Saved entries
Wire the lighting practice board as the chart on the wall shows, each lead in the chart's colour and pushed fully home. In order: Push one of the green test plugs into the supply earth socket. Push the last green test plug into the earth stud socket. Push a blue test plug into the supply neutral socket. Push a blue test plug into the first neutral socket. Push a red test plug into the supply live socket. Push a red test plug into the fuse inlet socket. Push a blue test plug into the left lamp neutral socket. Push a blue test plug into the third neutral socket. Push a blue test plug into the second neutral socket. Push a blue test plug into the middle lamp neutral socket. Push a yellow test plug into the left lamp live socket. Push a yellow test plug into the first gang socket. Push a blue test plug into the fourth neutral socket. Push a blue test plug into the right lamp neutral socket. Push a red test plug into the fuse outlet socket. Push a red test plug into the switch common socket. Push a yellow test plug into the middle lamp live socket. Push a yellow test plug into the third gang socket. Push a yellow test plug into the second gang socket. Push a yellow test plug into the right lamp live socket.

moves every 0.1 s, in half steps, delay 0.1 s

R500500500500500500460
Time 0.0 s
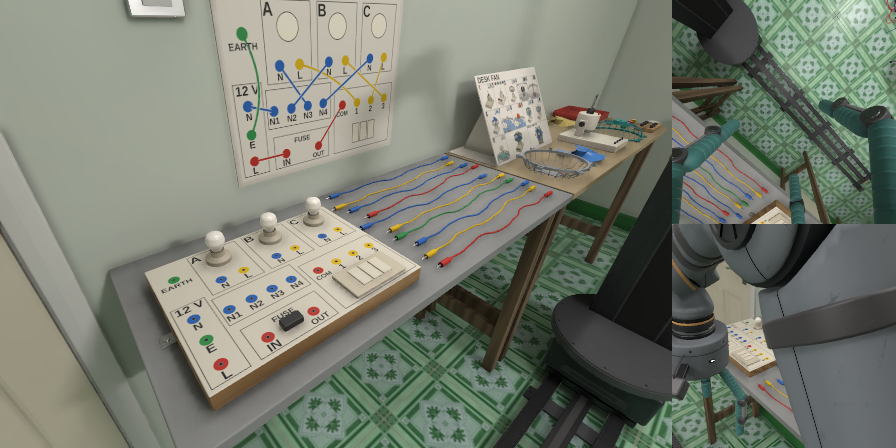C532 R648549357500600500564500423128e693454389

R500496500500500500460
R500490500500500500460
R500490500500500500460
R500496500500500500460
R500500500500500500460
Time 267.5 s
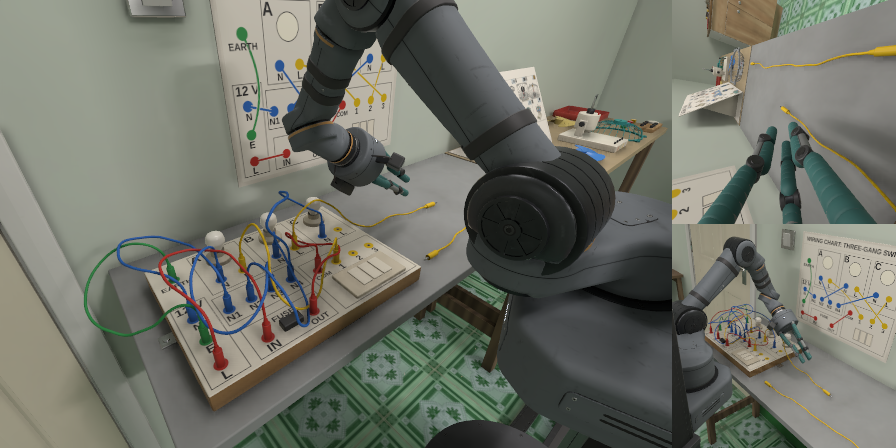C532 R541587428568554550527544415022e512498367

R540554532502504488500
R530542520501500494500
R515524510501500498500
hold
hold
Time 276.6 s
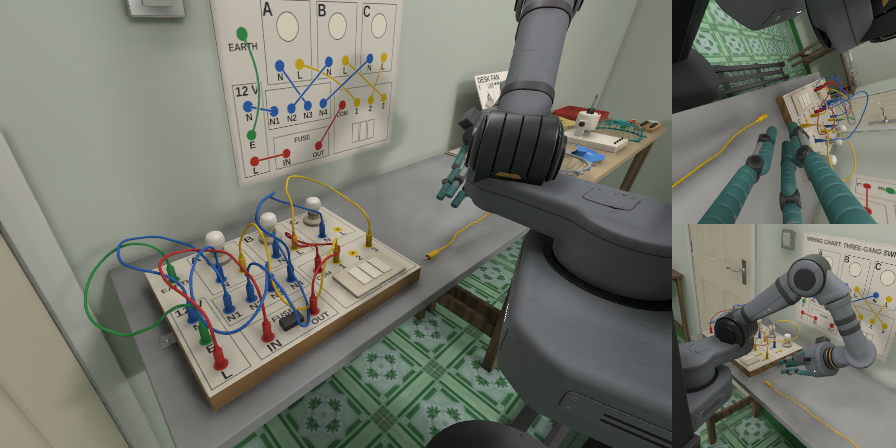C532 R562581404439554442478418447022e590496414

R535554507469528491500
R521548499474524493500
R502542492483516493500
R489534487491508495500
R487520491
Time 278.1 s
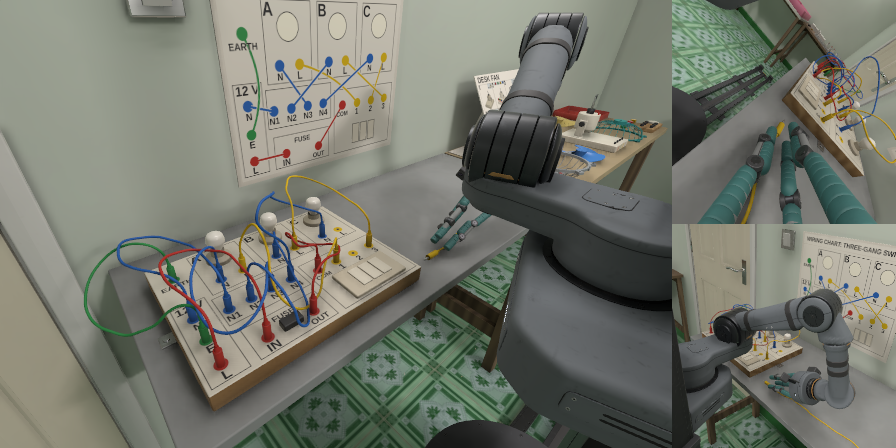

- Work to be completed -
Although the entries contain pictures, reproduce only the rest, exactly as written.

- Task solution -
Wire the lighting practice board as the chart on the wall shows, each lead in the chart's colour and pushed fully home. In order: Push one of the green test plugs into the supply earth socket. Push the last green test plug into the earth stud socket. Push a blue test plug into the supply neutral socket. Push a blue test plug into the first neutral socket. Push a red test plug into the supply live socket. Push a red test plug into the fuse inlet socket. Push a blue test plug into the left lamp neutral socket. Push a blue test plug into the third neutral socket. Push a blue test plug into the second neutral socket. Push a blue test plug into the middle lamp neutral socket. Push a yellow test plug into the left lamp live socket. Push a yellow test plug into the first gang socket. Push a blue test plug into the fourth neutral socket. Push a blue test plug into the right lamp neutral socket. Push a red test plug into the fuse outlet socket. Push a red test plug into the switch common socket. Push a yellow test plug into the middle lamp live socket. Push a yellow test plug into the third gang socket. Push a yellow test plug into the second gang socket. Push a yellow test plug into the right lamp live socket.

moves every 0.1 s, in half steps, delay 0.1 s

R500500500500500500460
Time 0.0 s
C532 R648549357500600500564500423128e693454389

R500496500500500500460
R500490500500500500460
R500490500500500500460
R500496500500500500460
R500500500500500500460
Time 267.5 s
C532 R541587428568554550527544415022e512498367

R540554532502504488500
R530542520501500494500
R515524510501500498500
hold
hold
Time 276.6 s
C532 R562581404439554442478418447022e590496414

R535554507469528491500
R521548499474524493500
R502542492483516493500
R489534487491508495500
R487520491
Time 278.1 s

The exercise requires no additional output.